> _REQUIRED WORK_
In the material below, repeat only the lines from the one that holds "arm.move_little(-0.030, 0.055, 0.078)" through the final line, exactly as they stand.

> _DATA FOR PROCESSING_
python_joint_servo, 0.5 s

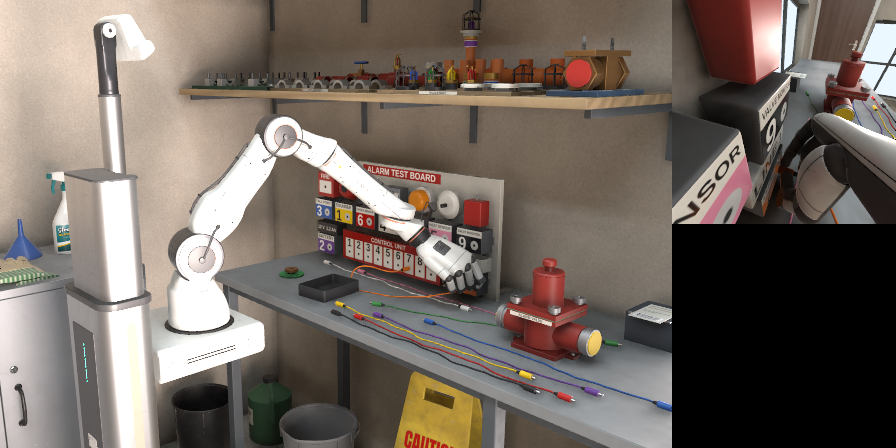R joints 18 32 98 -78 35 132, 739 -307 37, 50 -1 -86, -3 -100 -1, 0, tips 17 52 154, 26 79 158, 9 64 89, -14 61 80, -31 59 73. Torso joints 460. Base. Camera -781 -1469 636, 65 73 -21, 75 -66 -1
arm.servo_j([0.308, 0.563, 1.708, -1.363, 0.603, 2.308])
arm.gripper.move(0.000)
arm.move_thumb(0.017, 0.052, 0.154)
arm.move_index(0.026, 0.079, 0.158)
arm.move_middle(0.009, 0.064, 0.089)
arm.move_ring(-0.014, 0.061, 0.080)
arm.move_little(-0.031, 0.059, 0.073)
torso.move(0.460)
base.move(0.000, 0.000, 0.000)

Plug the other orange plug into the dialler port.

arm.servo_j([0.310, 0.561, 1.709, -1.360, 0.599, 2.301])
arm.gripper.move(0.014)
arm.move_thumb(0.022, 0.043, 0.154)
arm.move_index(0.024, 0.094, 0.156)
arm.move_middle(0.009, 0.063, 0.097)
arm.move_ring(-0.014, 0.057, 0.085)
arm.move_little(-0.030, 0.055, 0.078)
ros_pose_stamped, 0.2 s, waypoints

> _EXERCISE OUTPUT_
arm.move_little(-0.030, 0.055, 0.078)
ros_pose_stamped, 0.2 s, waypoints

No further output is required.